Similarly, Until the Quiet Comes often comes off as a smoothed-out and watered-down Cosmogramma. Gone is the otherworldly skitter and shuffle of beats that made productions like “Computer Face//Pure Being” and “Pickled!” such a joy to return to; Ellison now seems to favor rhythms that could quite easily be performed by a novice jazz drummer. Granted, the wealth of harmonious layers—strings, keys, bass, vocals, synths, etc.—piled over those simple beats are undeniably well-arranged and gorgeous. It’s impossible to deny the allure of “Getting There”‘s brilliant sparkle and the poignancy of the warbling plucks in the first half of “me Yesterday//Corded.” More often than not, however, Flying Lotus leaves Thundercat’s breakneck bass riffs, or the guest singer’s croons, or the onslaught of wandering melodies to do most of the heavy lifting on these productions, as fully evidenced on “See Thru to U” with the show-stealing Erykah Badu. Save for a soft-but-consistent thump, “Phantasm (feat. Laura Darlington)” is basically an ambient chillout track with a vocal performance fitting of a Stereolab cover band providing the main attraction. It’s easy to drift into wondering exactly what happened to the instrumental hip-hop guru fans have been falling for since 1983‘s dense sci-fi beatscapes first appeared.

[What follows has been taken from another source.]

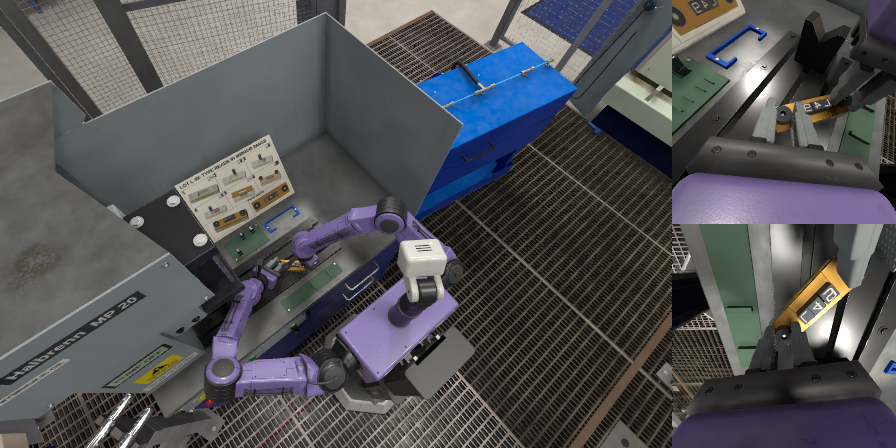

There are moments that hint towards Ellison’s rhythmic genius, though. When “The Nightcaller” transforms from a buoyant free-jazz jaunt into a punch-drunk funk-blap hybrid, something about the swagger of the walking bassline and drum-machine knock makes for a deliciously nod-worthy combination we haven’t heard since 2007’s Reset EP. Thom Yorke’s contribution to “Electric Candyman” finds the inimitable singer working with a seductive vocal quality uncommon to his own repertoire, which is then woven throughout a subdued production that also manages to be particularly manic and syncopated, even compared to a pre-Quiet FlyLo tune. These outstanding tracks are few and far between, however, and almost sound out of place when they do appear. When Ellison jumps between rehashing Cosmogramma and remembering Los Angeles, it can feel like listening to portions of two albums that have been haphazardly stitched together, which is unfortunate for an artist whose past works congeal with such a fluid continuity. The two-track suite of “Tiny Tortures” and “All the Secrets” is a good example of how Flying Lotus could blend his increasingly split musical personalities by unleashing a bit of wild drum programming, a handful of unchained melodic themes, some metaphysical soundscapes, and a few surprises, all at once.

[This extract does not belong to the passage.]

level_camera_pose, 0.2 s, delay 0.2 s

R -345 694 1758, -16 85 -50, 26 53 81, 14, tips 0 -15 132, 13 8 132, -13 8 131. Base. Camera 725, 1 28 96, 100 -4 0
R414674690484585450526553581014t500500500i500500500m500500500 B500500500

None of which is to say that Until the Quiet Comes is a bad record, per se. It almost goes without saying that no one else in the Southern California beat scene (or any of its respective off-shoots, for that matter) could have written this music, certainly not without coming off as a dyed-in-the-wool copycat or wannabe. And only after releasing genre-defining and genre-defying LPs in tandem could a record like this sound subpar. Flying Lotus has a lot to live up to, it’s true. To his credit, he delivers the goods more consistently than we should probably expect, and even the greatest auteurs have moments in their careers that are less than glowing. It would be a stretch to call Until the Quiet Comes‘ disjointed tracklist and middling retreads the low point of Ellison’s discography, but suffice it to say that the LA cornerstone has produced far more challenging and consistent records than this. Chances are that’s a gift he hasn’t completely lost.